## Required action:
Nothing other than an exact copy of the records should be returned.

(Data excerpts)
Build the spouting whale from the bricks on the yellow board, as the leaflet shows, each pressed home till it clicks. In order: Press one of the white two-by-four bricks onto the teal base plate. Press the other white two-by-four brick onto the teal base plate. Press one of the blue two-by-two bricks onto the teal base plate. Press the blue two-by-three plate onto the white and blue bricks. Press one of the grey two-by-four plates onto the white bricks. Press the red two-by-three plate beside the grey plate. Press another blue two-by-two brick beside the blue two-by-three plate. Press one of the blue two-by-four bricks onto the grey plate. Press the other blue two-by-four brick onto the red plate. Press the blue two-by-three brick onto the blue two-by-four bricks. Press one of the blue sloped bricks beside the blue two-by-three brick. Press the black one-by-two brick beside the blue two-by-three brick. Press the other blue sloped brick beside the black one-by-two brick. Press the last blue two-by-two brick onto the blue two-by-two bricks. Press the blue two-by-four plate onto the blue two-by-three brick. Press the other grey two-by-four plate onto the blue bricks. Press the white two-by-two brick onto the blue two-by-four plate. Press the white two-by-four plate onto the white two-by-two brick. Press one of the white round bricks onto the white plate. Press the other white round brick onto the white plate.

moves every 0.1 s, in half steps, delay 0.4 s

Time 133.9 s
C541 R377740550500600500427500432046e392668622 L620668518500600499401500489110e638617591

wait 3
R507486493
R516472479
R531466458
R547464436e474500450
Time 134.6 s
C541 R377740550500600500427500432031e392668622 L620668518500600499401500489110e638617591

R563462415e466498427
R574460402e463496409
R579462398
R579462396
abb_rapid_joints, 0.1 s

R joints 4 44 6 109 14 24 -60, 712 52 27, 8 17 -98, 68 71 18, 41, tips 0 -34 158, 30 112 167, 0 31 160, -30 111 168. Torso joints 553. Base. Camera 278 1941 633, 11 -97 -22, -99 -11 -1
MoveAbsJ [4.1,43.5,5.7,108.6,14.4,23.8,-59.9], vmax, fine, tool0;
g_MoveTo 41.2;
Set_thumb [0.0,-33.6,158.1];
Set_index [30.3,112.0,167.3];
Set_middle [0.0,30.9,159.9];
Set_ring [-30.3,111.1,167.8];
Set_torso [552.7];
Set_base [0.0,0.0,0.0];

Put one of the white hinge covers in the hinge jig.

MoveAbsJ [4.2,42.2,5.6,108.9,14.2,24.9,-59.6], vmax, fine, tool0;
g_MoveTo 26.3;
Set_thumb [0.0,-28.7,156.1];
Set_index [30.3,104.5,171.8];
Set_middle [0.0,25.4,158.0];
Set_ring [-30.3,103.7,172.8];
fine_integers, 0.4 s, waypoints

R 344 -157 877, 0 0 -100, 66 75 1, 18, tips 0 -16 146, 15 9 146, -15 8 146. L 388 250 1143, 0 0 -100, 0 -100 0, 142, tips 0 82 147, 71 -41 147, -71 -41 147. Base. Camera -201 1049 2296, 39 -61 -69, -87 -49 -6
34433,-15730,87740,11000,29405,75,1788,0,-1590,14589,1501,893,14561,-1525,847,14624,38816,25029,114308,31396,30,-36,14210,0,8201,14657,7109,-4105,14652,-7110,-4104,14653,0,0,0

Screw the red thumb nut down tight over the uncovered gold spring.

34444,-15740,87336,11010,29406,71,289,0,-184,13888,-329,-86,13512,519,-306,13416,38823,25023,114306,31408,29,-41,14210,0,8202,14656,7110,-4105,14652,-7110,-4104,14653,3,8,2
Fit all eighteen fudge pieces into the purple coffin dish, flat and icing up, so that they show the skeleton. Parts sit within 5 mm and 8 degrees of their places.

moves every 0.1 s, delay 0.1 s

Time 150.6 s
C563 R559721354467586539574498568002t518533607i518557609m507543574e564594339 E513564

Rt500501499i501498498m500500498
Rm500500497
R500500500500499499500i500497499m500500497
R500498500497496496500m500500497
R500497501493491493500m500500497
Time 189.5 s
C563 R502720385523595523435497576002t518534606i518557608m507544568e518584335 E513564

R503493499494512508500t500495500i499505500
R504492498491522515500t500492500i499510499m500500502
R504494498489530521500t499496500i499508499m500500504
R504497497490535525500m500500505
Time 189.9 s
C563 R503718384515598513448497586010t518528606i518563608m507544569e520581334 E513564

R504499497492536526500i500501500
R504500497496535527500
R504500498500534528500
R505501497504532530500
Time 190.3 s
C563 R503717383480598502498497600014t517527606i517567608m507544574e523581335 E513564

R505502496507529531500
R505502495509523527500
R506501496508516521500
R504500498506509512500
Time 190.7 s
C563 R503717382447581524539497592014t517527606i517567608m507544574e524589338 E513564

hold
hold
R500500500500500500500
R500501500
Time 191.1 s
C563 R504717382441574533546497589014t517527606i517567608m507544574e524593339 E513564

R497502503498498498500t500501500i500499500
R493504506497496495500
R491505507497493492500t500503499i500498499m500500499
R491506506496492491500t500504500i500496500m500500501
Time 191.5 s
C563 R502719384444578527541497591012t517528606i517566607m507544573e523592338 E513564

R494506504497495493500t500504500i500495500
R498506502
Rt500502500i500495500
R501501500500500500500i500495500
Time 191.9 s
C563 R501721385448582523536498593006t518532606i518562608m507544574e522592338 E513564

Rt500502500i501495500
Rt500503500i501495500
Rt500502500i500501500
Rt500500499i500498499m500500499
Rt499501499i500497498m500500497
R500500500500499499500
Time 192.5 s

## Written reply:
Build the spouting whale from the bricks on the yellow board, as the leaflet shows, each pressed home till it clicks. In order: Press one of the white two-by-four bricks onto the teal base plate. Press the other white two-by-four brick onto the teal base plate. Press one of the blue two-by-two bricks onto the teal base plate. Press the blue two-by-three plate onto the white and blue bricks. Press one of the grey two-by-four plates onto the white bricks. Press the red two-by-three plate beside the grey plate. Press another blue two-by-two brick beside the blue two-by-three plate. Press one of the blue two-by-four bricks onto the grey plate. Press the other blue two-by-four brick onto the red plate. Press the blue two-by-three brick onto the blue two-by-four bricks. Press one of the blue sloped bricks beside the blue two-by-three brick. Press the black one-by-two brick beside the blue two-by-three brick. Press the other blue sloped brick beside the black one-by-two brick. Press the last blue two-by-two brick onto the blue two-by-two bricks. Press the blue two-by-four plate onto the blue two-by-three brick. Press the other grey two-by-four plate onto the blue bricks. Press the white two-by-two brick onto the blue two-by-four plate. Press the white two-by-four plate onto the white two-by-two brick. Press one of the white round bricks onto the white plate. Press the other white round brick onto the white plate.

moves every 0.1 s, in half steps, delay 0.4 s

Time 133.9 s
C541 R377740550500600500427500432046e392668622 L620668518500600499401500489110e638617591

wait 3
R507486493
R516472479
R531466458
R547464436e474500450
Time 134.6 s
C541 R377740550500600500427500432031e392668622 L620668518500600499401500489110e638617591

R563462415e466498427
R574460402e463496409
R579462398
R579462396
abb_rapid_joints, 0.1 s

R joints 4 44 6 109 14 24 -60, 712 52 27, 8 17 -98, 68 71 18, 41, tips 0 -34 158, 30 112 167, 0 31 160, -30 111 168. Torso joints 553. Base. Camera 278 1941 633, 11 -97 -22, -99 -11 -1
MoveAbsJ [4.1,43.5,5.7,108.6,14.4,23.8,-59.9], vmax, fine, tool0;
g_MoveTo 41.2;
Set_thumb [0.0,-33.6,158.1];
Set_index [30.3,112.0,167.3];
Set_middle [0.0,30.9,159.9];
Set_ring [-30.3,111.1,167.8];
Set_torso [552.7];
Set_base [0.0,0.0,0.0];

Put one of the white hinge covers in the hinge jig.

MoveAbsJ [4.2,42.2,5.6,108.9,14.2,24.9,-59.6], vmax, fine, tool0;
g_MoveTo 26.3;
Set_thumb [0.0,-28.7,156.1];
Set_index [30.3,104.5,171.8];
Set_middle [0.0,25.4,158.0];
Set_ring [-30.3,103.7,172.8];
fine_integers, 0.4 s, waypoints

R 344 -157 877, 0 0 -100, 66 75 1, 18, tips 0 -16 146, 15 9 146, -15 8 146. L 388 250 1143, 0 0 -100, 0 -100 0, 142, tips 0 82 147, 71 -41 147, -71 -41 147. Base. Camera -201 1049 2296, 39 -61 -69, -87 -49 -6
34433,-15730,87740,11000,29405,75,1788,0,-1590,14589,1501,893,14561,-1525,847,14624,38816,25029,114308,31396,30,-36,14210,0,8201,14657,7109,-4105,14652,-7110,-4104,14653,0,0,0

Screw the red thumb nut down tight over the uncovered gold spring.

34444,-15740,87336,11010,29406,71,289,0,-184,13888,-329,-86,13512,519,-306,13416,38823,25023,114306,31408,29,-41,14210,0,8202,14656,7110,-4105,14652,-7110,-4104,14653,3,8,2
Fit all eighteen fudge pieces into the purple coffin dish, flat and icing up, so that they show the skeleton. Parts sit within 5 mm and 8 degrees of their places.

moves every 0.1 s, delay 0.1 s

Time 150.6 s
C563 R559721354467586539574498568002t518533607i518557609m507543574e564594339 E513564

Rt500501499i501498498m500500498
Rm500500497
R500500500500499499500i500497499m500500497
R500498500497496496500m500500497
R500497501493491493500m500500497
Time 189.5 s
C563 R502720385523595523435497576002t518534606i518557608m507544568e518584335 E513564

R503493499494512508500t500495500i499505500
R504492498491522515500t500492500i499510499m500500502
R504494498489530521500t499496500i499508499m500500504
R504497497490535525500m500500505
Time 189.9 s
C563 R503718384515598513448497586010t518528606i518563608m507544569e520581334 E513564

R504499497492536526500i500501500
R504500497496535527500
R504500498500534528500
R505501497504532530500
Time 190.3 s
C563 R503717383480598502498497600014t517527606i517567608m507544574e523581335 E513564

R505502496507529531500
R505502495509523527500
R506501496508516521500
R504500498506509512500
Time 190.7 s
C563 R503717382447581524539497592014t517527606i517567608m507544574e524589338 E513564

hold
hold
R500500500500500500500
R500501500
Time 191.1 s
C563 R504717382441574533546497589014t517527606i517567608m507544574e524593339 E513564

R497502503498498498500t500501500i500499500
R493504506497496495500
R491505507497493492500t500503499i500498499m500500499
R491506506496492491500t500504500i500496500m500500501
Time 191.5 s
C563 R502719384444578527541497591012t517528606i517566607m507544573e523592338 E513564

R494506504497495493500t500504500i500495500
R498506502
Rt500502500i500495500
R501501500500500500500i500495500
Time 191.9 s
C563 R501721385448582523536498593006t518532606i518562608m507544574e522592338 E513564

Rt500502500i501495500
Rt500503500i501495500
Rt500502500i500501500
Rt500500499i500498499m500500499
Rt499501499i500497498m500500497
R500500500500499499500
Time 192.5 s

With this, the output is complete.